TEMPO 2024

A Modern Conference

April 27th-27th, 2024 in Denver

 
 

Spencer Cardwell
Locke on the Demonstrability of Morality

 

Abstract: While much scholarly attention has been given to John Locke's political theory found in his Two Treatises of Government (1689), substantially less attention has been given to his moral philosophy hinted at in An Essay Concerning Human Understanding (1689). In the Essay, Locke argues that "if duly considered and pursued…[the] foundations of our duty and rules of action… might place morality amongst the sciences capable of demonstration." In his own day, William Molyneux and Catharine Trotter Cockburn called upon Locke to explain this claim by writing a treatise about morals. Since Locke died before he could write such a treatise, what Locke means by this claim is still a topic of debate among Locke's contemporary interpreters. Therefore, how Locke intended to make morals demonstrable is still an open question.

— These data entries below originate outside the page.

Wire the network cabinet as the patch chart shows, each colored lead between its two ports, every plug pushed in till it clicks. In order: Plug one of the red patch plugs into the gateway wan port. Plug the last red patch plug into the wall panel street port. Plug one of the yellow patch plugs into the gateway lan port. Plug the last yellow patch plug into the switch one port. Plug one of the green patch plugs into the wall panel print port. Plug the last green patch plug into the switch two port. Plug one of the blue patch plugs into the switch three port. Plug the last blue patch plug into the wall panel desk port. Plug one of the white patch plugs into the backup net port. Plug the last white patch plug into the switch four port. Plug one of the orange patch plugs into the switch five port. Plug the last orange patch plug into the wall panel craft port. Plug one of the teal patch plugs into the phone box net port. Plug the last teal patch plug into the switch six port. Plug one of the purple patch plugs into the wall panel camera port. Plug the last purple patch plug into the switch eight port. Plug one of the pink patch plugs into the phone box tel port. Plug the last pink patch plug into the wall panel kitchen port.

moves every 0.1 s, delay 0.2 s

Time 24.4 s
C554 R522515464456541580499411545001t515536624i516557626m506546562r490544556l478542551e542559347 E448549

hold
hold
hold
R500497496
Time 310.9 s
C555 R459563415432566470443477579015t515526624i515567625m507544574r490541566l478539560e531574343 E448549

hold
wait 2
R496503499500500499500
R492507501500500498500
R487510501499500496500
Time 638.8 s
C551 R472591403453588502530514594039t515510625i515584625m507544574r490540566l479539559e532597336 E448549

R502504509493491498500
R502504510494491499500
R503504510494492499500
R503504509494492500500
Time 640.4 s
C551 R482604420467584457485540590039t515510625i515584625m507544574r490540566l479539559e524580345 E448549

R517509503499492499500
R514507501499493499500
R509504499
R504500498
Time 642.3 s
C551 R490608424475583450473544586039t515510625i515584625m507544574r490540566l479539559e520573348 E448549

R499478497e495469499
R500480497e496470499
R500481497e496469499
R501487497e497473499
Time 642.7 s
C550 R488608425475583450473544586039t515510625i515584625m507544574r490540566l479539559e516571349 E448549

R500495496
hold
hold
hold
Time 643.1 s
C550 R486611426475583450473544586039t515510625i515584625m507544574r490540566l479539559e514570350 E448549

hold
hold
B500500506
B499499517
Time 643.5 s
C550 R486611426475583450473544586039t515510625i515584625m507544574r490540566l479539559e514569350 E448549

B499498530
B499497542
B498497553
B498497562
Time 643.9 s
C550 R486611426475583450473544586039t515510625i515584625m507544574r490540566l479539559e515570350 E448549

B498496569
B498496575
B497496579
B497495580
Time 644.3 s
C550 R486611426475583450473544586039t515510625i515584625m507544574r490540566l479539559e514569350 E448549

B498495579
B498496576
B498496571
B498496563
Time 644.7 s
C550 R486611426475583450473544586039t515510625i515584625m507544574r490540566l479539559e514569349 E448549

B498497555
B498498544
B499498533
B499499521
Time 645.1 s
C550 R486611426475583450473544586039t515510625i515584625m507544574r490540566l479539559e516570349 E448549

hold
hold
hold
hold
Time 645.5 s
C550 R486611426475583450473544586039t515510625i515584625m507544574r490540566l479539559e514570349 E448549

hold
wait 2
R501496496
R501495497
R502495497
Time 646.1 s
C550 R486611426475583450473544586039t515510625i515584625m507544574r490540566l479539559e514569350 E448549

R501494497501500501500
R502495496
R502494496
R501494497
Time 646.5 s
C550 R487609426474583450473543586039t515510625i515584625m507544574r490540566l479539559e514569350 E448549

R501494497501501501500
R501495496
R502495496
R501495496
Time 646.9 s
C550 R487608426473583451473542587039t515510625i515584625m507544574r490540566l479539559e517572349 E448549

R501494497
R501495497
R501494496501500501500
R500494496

The purpose of this paper is to use Locke's statements about morals in the Essay to explain what he means when he claims that morality is capable of demonstration. To do this, we must understand what he means by morality and how his concept of morality applies to his theory of demonstration. As such, I will argue that, for Locke, the morality of an action is the feature of that action that makes it praiseworthy or blameworthy when it is found to agree or disagree with a general rule. Additionally, our ideas are considered demonstrated when there is sufficient evidence to show a true relationship between some of our ideas. Therefore, to make a moral demonstration, we must be able to provide a proof (i.e., a series of well-reasoned steps) that establishes the truth of a moral relation.

In this paper, I will argue that when Locke says that morals are capable of demonstration, he means that the rightness or wrongness of an action must be established by two demonstrations. In the first demonstration, we establish that our idea of an action is either right or wrong in so far as it agrees or disagrees with the content of a general rule. Then, in the second demonstration, we establish the validity of that general rule by demonstrating agreement or disagreement between our ideas about the consequences of obeying that rule and our ideas about what will produce pleasure or pain.

In section 1, I will explain how Locke defines demonstration as a proven agreement among our ideas, and I will explain what it means for morality to be capable of demonstration. I will then explain how Locke makes the first kind of demonstration to prove that our idea of an action agrees or disagrees with the content of a general rule. Then, in section 2, I will argue that Locke believes that the true rules of morality are divine laws that are promulgated to us as laws of nature that can be discovered using reason. I argue that to discover these valid rules of morality Locke intends us to use reason to make a second demonstration. This second demonstration aims at proving the relation between our ideas about the consequences of following those general rules and our idea of goodness as that which produces pleasure. I conclude from this, that by following this procedure, Locke is able to both demonstrate the truth of a moral proposition by showing that morals can be rationally demonstrated and well-grounded as a law of nature.